The scopes listed here are not mandatory; if the user’s authentication token didn’t have them, the Gafaelfawr authorization check will still succeed, the internal delegated token will be provided, but it will not have the missing scopes. If the scopes must always be present, also list them in config.scopes.all as required to access this service.

The delegated token will be included in the request to the protected service in the X-Auth-Request-Token HTTP header. This token may be used in an Authorization header with type bearer to make requests to other protected services. It can also be verified and used to obtain information about a user by presenting it in an Authorization header with type bearer to either of the /auth/v1/api/token-info or /auth/v1/api/user-info Gafaelfawr routes.

Notebook tokens

As a special case, JupyterLab notebooks can request a type of internal token called a notebook token, which will always have the same scope as the user’s session token (and thus can do anything the user can do). To request such a token, use this configuration instead:

    notebook: {}

Note that the config.delegate.notebook key must be empty. (This allows for possible future configuration options.)

Minimum token lifetime

For either internal or notebook tokens, the service can request the token have a minimum lifetime:

    minimumLifetime: 3600

This value is in seconds, so the above requests a minimum lifetime of one hour.

If the user’s authentication token does not have a sufficient remaining lifetime to create an internal or notebook token with at least this remaining life, the request will be treated the same as if the user had no token. In other words, they will receive either a 401 response or be redirected to the login page, depending on the value of config.loginRedirect. Presumably logging in again will create a token with sufficient remaining lifetime to satisfy this restriction.

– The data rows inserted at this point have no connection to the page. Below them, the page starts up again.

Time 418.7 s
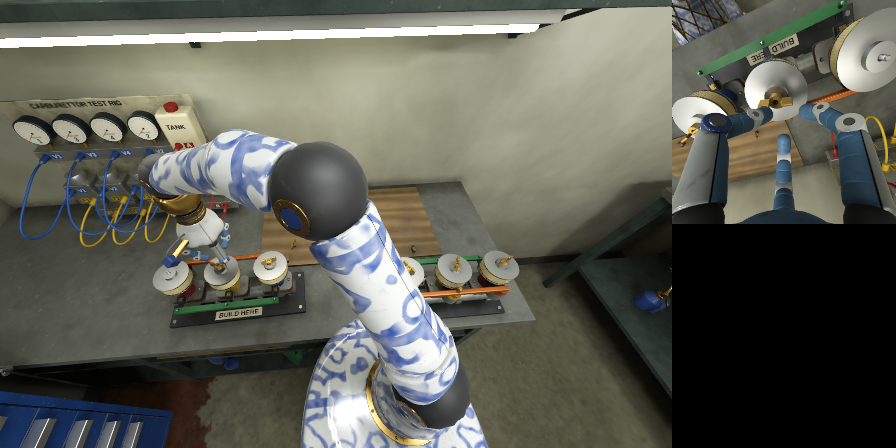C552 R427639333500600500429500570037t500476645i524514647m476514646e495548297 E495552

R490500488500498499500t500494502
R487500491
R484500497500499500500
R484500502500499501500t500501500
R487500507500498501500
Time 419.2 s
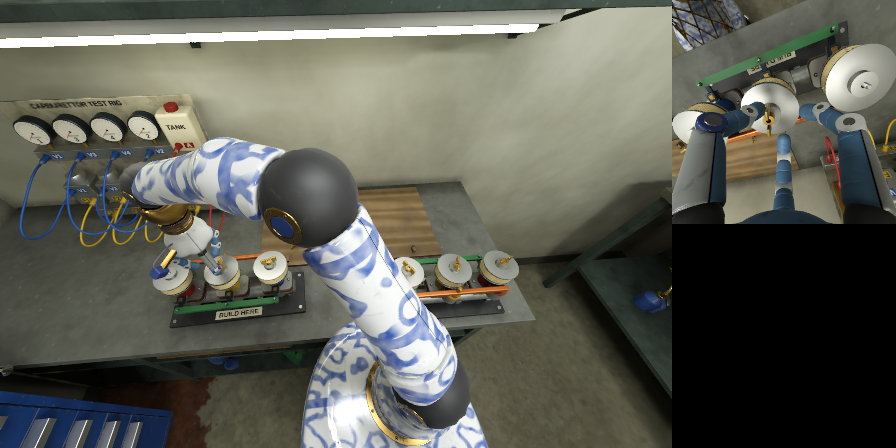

Obviously, do not request a minimum lifetime longer than the default token lifetime! See Basic settings for more details.

Delegate token in Authorization header

The delegated token is passed to the protected service in the X-Auth-Request-Token header, but this is a custom Gafaelfawr header. Some services may expect that token to be passed in the Authorization header as a bearer token, as specified in RFC 6750. To tell Gafaelfawr to do this, use:

    useAuthorization: true

The same token will also still be passed in the X-Auth-Request-Token header.

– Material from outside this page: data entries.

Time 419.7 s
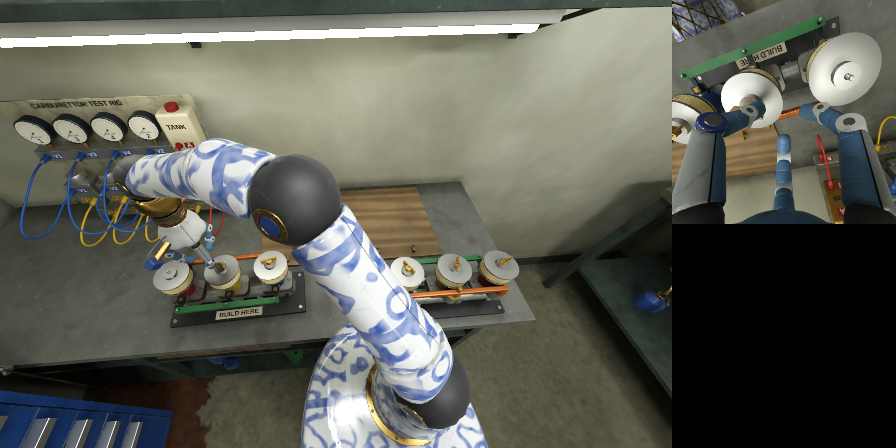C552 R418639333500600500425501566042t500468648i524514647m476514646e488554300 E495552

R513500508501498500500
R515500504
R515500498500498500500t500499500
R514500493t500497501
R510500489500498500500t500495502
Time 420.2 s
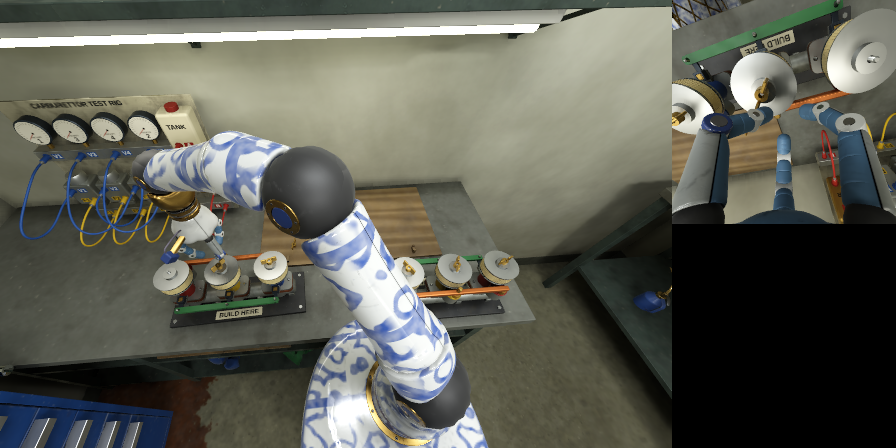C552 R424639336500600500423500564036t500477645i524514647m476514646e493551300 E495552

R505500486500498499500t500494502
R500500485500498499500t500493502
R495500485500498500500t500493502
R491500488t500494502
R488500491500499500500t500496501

If this configuration option is set, the incoming Authorization header will be entirely replaced by one containing only the delegated token, unlike Gafaelfawr’s normal behavior of preserving any incoming Authorization header that doesn’t include a Gafaelfawr token.

Per-user ingresses

Access to an ingress may be restricted to a specific user as follows:

  username: <username>

Any user other than the one with the username <username> will then receive a 403 error. The scope requirements must still be met to allow access.

Anonymous ingresses

An anonymous ingress (one that doesn’t require authentication and performs no authorization checks) can be configured using GafaelfawrIngress as follows:

    anonymous: true

None of the other configuration options are supported in this mode.

The reason to use this configuration over simply writing an Ingress resource directly is that Gafaelfawr will still be invoked to strip Gafaelfawr tokens and secrets from the request before it is passed to the underlying service. This prevents credential leakage to anonymous services. See Header filtering for more details.

Request headers

The following headers will be added by Gafaelfawr to the incoming request before it is sent to the protected service.

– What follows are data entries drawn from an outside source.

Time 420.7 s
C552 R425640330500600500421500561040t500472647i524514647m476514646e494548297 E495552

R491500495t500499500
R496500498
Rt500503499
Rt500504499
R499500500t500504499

The email address of the authenticated user, if available.


The username of the authenticated user.

In addition, if a delegated token was requested, it will be sent in the X-Auth-Request-Token HTTP header as discussed in Requesting delegated tokens.

HTTP headers starting with X-Auth-Request-* are reserved for Gafaelfawr. More headers may be added in the future.

As discussed in Header filtering, Gafaelfawr also modifies the Authorization and Cookie headers to hide Gafaelfawr’s own tokens and cookies. This should be invisible to the protected application, and it can still set and receive its own cookies.